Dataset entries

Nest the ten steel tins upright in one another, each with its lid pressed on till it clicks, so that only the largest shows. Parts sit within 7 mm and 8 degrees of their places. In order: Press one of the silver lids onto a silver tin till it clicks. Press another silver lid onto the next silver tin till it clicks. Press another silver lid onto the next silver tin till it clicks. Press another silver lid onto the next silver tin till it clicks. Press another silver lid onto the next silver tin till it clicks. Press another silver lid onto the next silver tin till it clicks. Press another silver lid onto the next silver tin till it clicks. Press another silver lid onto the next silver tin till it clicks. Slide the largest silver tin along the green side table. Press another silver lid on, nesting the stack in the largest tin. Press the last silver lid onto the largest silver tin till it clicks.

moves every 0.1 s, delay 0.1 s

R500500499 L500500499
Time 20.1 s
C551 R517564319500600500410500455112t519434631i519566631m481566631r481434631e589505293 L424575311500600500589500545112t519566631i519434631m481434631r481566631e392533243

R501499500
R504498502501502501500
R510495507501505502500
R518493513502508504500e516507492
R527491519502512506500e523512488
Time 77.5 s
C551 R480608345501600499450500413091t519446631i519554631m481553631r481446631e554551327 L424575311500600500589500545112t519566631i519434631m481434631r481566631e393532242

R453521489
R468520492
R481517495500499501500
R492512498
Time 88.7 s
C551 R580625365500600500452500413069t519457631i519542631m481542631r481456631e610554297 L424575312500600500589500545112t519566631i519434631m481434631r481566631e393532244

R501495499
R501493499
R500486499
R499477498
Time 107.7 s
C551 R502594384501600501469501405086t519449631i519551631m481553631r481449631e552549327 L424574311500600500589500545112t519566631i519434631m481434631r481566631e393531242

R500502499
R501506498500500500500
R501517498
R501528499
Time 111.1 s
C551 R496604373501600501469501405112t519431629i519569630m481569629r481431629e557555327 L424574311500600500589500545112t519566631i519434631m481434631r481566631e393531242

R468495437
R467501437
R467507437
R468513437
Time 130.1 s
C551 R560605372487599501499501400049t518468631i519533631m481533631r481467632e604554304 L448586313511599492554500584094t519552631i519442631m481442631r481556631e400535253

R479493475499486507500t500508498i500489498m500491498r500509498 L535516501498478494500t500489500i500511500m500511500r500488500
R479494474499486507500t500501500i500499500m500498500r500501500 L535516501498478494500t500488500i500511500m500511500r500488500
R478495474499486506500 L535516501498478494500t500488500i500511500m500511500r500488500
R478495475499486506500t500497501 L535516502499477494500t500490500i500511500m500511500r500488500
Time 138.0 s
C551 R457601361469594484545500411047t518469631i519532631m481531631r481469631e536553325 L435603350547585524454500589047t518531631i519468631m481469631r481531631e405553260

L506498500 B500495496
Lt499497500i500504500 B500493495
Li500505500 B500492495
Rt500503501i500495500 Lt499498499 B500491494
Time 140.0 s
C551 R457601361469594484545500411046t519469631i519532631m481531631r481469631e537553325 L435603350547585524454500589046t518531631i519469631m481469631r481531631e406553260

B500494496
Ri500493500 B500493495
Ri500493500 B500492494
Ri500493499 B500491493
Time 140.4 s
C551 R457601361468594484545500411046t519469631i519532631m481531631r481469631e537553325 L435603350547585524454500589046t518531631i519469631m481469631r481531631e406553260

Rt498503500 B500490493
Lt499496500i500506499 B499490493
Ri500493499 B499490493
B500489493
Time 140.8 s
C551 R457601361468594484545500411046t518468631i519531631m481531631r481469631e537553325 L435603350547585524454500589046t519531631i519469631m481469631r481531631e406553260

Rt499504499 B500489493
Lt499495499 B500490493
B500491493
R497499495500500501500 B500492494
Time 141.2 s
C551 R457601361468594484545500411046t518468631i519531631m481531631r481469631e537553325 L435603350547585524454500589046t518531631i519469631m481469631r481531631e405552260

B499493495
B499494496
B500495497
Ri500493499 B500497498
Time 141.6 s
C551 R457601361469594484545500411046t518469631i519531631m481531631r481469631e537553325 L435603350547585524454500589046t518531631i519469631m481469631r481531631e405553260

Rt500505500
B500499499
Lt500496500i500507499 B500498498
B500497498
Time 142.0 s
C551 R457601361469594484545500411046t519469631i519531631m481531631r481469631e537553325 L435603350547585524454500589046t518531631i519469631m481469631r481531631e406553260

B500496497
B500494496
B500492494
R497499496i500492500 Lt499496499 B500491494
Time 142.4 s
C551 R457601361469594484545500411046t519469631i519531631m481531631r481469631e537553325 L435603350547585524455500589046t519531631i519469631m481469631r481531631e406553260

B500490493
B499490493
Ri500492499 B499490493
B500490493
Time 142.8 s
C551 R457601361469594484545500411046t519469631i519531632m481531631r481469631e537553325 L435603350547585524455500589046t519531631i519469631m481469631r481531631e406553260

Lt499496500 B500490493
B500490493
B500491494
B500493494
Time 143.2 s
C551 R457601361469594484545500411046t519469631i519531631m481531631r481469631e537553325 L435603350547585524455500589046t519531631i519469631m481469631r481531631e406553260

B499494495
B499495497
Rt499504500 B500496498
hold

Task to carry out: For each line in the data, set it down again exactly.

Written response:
Nest the ten steel tins upright in one another, each with its lid pressed on till it clicks, so that only the largest shows. Parts sit within 7 mm and 8 degrees of their places. In order: Press one of the silver lids onto a silver tin till it clicks. Press another silver lid onto the next silver tin till it clicks. Press another silver lid onto the next silver tin till it clicks. Press another silver lid onto the next silver tin till it clicks. Press another silver lid onto the next silver tin till it clicks. Press another silver lid onto the next silver tin till it clicks. Press another silver lid onto the next silver tin till it clicks. Press another silver lid onto the next silver tin till it clicks. Slide the largest silver tin along the green side table. Press another silver lid on, nesting the stack in the largest tin. Press the last silver lid onto the largest silver tin till it clicks.

moves every 0.1 s, delay 0.1 s

R500500499 L500500499
Time 20.1 s
C551 R517564319500600500410500455112t519434631i519566631m481566631r481434631e589505293 L424575311500600500589500545112t519566631i519434631m481434631r481566631e392533243

R501499500
R504498502501502501500
R510495507501505502500
R518493513502508504500e516507492
R527491519502512506500e523512488
Time 77.5 s
C551 R480608345501600499450500413091t519446631i519554631m481553631r481446631e554551327 L424575311500600500589500545112t519566631i519434631m481434631r481566631e393532242

R453521489
R468520492
R481517495500499501500
R492512498
Time 88.7 s
C551 R580625365500600500452500413069t519457631i519542631m481542631r481456631e610554297 L424575312500600500589500545112t519566631i519434631m481434631r481566631e393532244

R501495499
R501493499
R500486499
R499477498
Time 107.7 s
C551 R502594384501600501469501405086t519449631i519551631m481553631r481449631e552549327 L424574311500600500589500545112t519566631i519434631m481434631r481566631e393531242

R500502499
R501506498500500500500
R501517498
R501528499
Time 111.1 s
C551 R496604373501600501469501405112t519431629i519569630m481569629r481431629e557555327 L424574311500600500589500545112t519566631i519434631m481434631r481566631e393531242

R468495437
R467501437
R467507437
R468513437
Time 130.1 s
C551 R560605372487599501499501400049t518468631i519533631m481533631r481467632e604554304 L448586313511599492554500584094t519552631i519442631m481442631r481556631e400535253

R479493475499486507500t500508498i500489498m500491498r500509498 L535516501498478494500t500489500i500511500m500511500r500488500
R479494474499486507500t500501500i500499500m500498500r500501500 L535516501498478494500t500488500i500511500m500511500r500488500
R478495474499486506500 L535516501498478494500t500488500i500511500m500511500r500488500
R478495475499486506500t500497501 L535516502499477494500t500490500i500511500m500511500r500488500
Time 138.0 s
C551 R457601361469594484545500411047t518469631i519532631m481531631r481469631e536553325 L435603350547585524454500589047t518531631i519468631m481469631r481531631e405553260

L506498500 B500495496
Lt499497500i500504500 B500493495
Li500505500 B500492495
Rt500503501i500495500 Lt499498499 B500491494
Time 140.0 s
C551 R457601361469594484545500411046t519469631i519532631m481531631r481469631e537553325 L435603350547585524454500589046t518531631i519469631m481469631r481531631e406553260

B500494496
Ri500493500 B500493495
Ri500493500 B500492494
Ri500493499 B500491493
Time 140.4 s
C551 R457601361468594484545500411046t519469631i519532631m481531631r481469631e537553325 L435603350547585524454500589046t518531631i519469631m481469631r481531631e406553260

Rt498503500 B500490493
Lt499496500i500506499 B499490493
Ri500493499 B499490493
B500489493
Time 140.8 s
C551 R457601361468594484545500411046t518468631i519531631m481531631r481469631e537553325 L435603350547585524454500589046t519531631i519469631m481469631r481531631e406553260

Rt499504499 B500489493
Lt499495499 B500490493
B500491493
R497499495500500501500 B500492494
Time 141.2 s
C551 R457601361468594484545500411046t518468631i519531631m481531631r481469631e537553325 L435603350547585524454500589046t518531631i519469631m481469631r481531631e405552260

B499493495
B499494496
B500495497
Ri500493499 B500497498
Time 141.6 s
C551 R457601361469594484545500411046t518469631i519531631m481531631r481469631e537553325 L435603350547585524454500589046t518531631i519469631m481469631r481531631e405553260

Rt500505500
B500499499
Lt500496500i500507499 B500498498
B500497498
Time 142.0 s
C551 R457601361469594484545500411046t519469631i519531631m481531631r481469631e537553325 L435603350547585524454500589046t518531631i519469631m481469631r481531631e406553260

B500496497
B500494496
B500492494
R497499496i500492500 Lt499496499 B500491494
Time 142.4 s
C551 R457601361469594484545500411046t519469631i519531631m481531631r481469631e537553325 L435603350547585524455500589046t519531631i519469631m481469631r481531631e406553260

B500490493
B499490493
Ri500492499 B499490493
B500490493
Time 142.8 s
C551 R457601361469594484545500411046t519469631i519531632m481531631r481469631e537553325 L435603350547585524455500589046t519531631i519469631m481469631r481531631e406553260

Lt499496500 B500490493
B500490493
B500491494
B500493494
Time 143.2 s
C551 R457601361469594484545500411046t519469631i519531631m481531631r481469631e537553325 L435603350547585524455500589046t519531631i519469631m481469631r481531631e406553260

B499494495
B499495497
Rt499504500 B500496498
hold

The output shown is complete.